As probably most of those who sit on the subject of IP cameras know (there is a lot about it on this forum), practically all cheap - average IP cameras are supported by RTSP and / or only by Internet Explorer browser, chrome, firefox and all newer ones fall off.
It is difficult to talk.
However, now it looks like this, I have a webcam that works via RTSP (it also has ONVIF if it has something to do with it) and yes ... I want to fire the image from this webcam simultaneously on several computers ...
1. With IE = it works for everyone at once
2. Via IE + the program where he pats the RTSP address: //192.168.1.25 etc ... = also works
3. For two or more programs = it only works on one of them that was fired first
4. Stream via FFMPEG on youtube in which I gave the address via RTSP + program + IE = also works for everyone
Also only webcam programs bite, and practically all of them, the question is why? Since they do not bite with each other through IE, and when I run FFMPEG stream in which I give the RTSP + address, I run the same link in the program, they also do not bite, so as you can see?

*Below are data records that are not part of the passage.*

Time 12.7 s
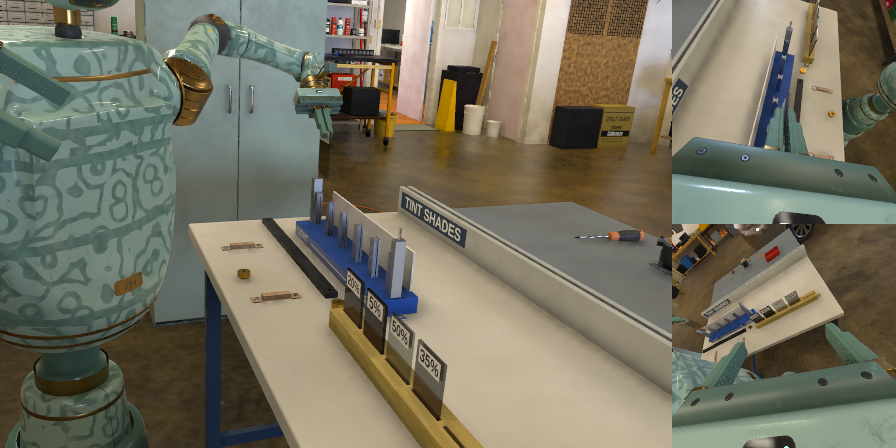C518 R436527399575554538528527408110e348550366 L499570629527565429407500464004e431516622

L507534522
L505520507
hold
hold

Does it have to do with TCP / UDP? I tried to play with it but from what I can see via UDP this webcam does not work (I only opened the UDP port on the router and the webcam fell, it must go via TCP). So these streams are different, e.g. several IE + one program + FFMPEG go as I understand it by TCP and yet this one webcam source can be received in several clients at once.
So the question is how to do it humanly in one browser / program (not IE) playing the webcam stream simultaneously on several computers?
The programs I tried, the more popular ones: VLC, ip cam viewer (there was a lot more)
Even tried through something like this: https://github.com/linkingvision/h5stream
RTSP> HTML5, in short, it converts the RTSP stream to HTML5 and you can run RTSP stream in the latest browsers if someone needs it, I confirm that it works - but so I said, only one computer can watch this stream at a time, and I need it for 2-3 computers at the same time.
It is difficult to talk.
However, now it looks like this, I have a webcam that works via RTSP (it also has ONVIF if it has something to do with it) and yes ... I want to fire the image from this webcam simultaneously on several computers ...
1. With IE = it works for everyone at once
2. Via IE + the program where he pats the RTSP address: //192.168.1.25 etc ... = also works
3. For two or more programs = it only works on one of them that was fired first
4. Stream via FFMPEG on youtube in which I gave the address via RTSP + program + IE = also works for everyone
Also only webcam programs bite, and practically all of them, the question is why? Since they do not bite with each other through IE, and when I run FFMPEG stream in which I give the RTSP + address, I run the same link in the program, they also do not bite, so as you can see?
Does it have to do with TCP / UDP? I tried to play with it but from what I can see via UDP this webcam does not work (I only opened the UDP port on the router and the webcam fell, it must go via TCP). So these streams are different, e.g. several IE + one program + FFMPEG go as I understand it by TCP and yet this one webcam source can be received in several clients at once.
So the question is how to do it humanly in one browser / program (not IE) playing the webcam stream simultaneously on several computers?
The programs I tried, the more popular ones: VLC, ip cam viewer (there was a lot more)
Even tried through something like this: https://github.com/linkingvision/h5stream
RTSP> HTML5, in short, it converts the RTSP stream to HTML5 and you can run RTSP stream in the latest browsers if someone needs it, I confirm that it works - but so I said, only one computer can watch this stream at a time, and I need it for 2-3 computers at the same time.